I.G. Farben at the End of the Second World War
As the Second World War came to an end, I.G. Farbenindustrie, one of the biggest chemicals companies in the world, could look back at a long series of successful business years. Not only had the war economy brought enormous profits, but thanks to the autarky policy and the Nazi government’s consequent investments in the production of basic war resources like synthetic motor fuel (Leuna), synthetic rubber (Buna), explosives and so on, I.G. had added large expansions to many of its plants and built a sprawling new facility at I.G. Auschwitz. The latter was lost after the Red Army took Auschwitz on January 27, 1945. After the war, part of the facility was demolished and the rest became a Polish chemicals enterprise.
The military build-up by the Nazi government starting in 1933 brought rapid growth in I.G. Farben profits. Net earnings of 66.8 million RM in 1935 grew into 311.5 million RM by 1941, only to fall again to 145.4 million RM toward the end of the war. Total revenues reached a historic record high of 3.1 billion RM in 1943. The years 1941–1943 saw profits at 366 percent the levels of 1935. From 1936–1944, 2 billion RM were accumulated for dividend payments and cash reserves. High sums were invested in plant expansions and new plants, like those at I.G. Auschwitz, in part planning for the postwar period. Just in the years after the invasion of the Soviet Union in 1941, I.G. invested 2.1 billion RM in new plant. In 1945, investigators with the Finance Division of the U.S. military government in Germany assessed I.G. Farben’s domestic assets at 6 billion RM, its foreign assets at 1 billion RM. Of the machine parks that I.G. had operated in 1943, 87 percent were still operational at the end of the war.
The profits of I.G. Farben and the endurance of its economic power based on production plant and machine parks did not result only from the combine’s production of resources vital to the war, but were also largely thanks to the exploitation of forced laborers, up to and including their murder, the “Aryanization” of Jewish property, and the takeover and plunder of the chemicals industries in the countries occupied by the German Reich. Given its criminal business activities, the I.G. managers had to wonder how the victorious Allies would treat the company and its leading managers. They managed to avoid the worst. Twenty-four I.G. managers were indicted by the US military tribunal in Nuremberg in May 1947, but at the end of the Nuremberg I.G. Farben trials in July 1948 only thirteen of them were given prison sentences, none of them more than eight years. Already in 1951, however, the last of those still in prison were granted clemency by Allied High Commissioner John McCloy, and they were able to directly resume their careers within the new West German economy.

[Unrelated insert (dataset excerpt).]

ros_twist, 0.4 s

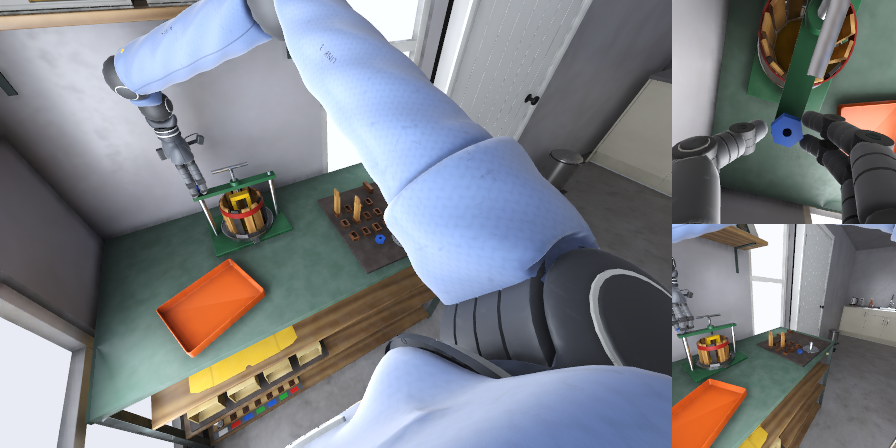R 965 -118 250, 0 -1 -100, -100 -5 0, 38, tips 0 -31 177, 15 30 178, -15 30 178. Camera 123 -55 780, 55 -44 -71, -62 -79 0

As far back as 1940, the US Department of Justice had initiated numerous antitrust proceedings against cartel agreements between German and American companies, including those reached by I.G. Farben and Standard Oil. Since 1942 the US Treasury Department under Henry Morgenthau Jr. and the Economic Warfare Section of the Justice Department under James Stewart Martin had put forth demands that the economic backbone of German militarism be broken after the war. They called for the dismantlement of the arms industry, above all of I.G. Farben. In the end, however, these positions failed even to persuade the US military government in Germany. The four Allied occupation powers could not agree on a single strategy for handling the I.G. Farben plants in the different zones of occupation. In the Western zones, which became the Federal Republic of Germany, I.G. Farbenindustrie was broken up into three major successor firms—Bayer, BASF und Hoechst—as well as the settlements entity, I.G. Farbenindustrie in Liquidation.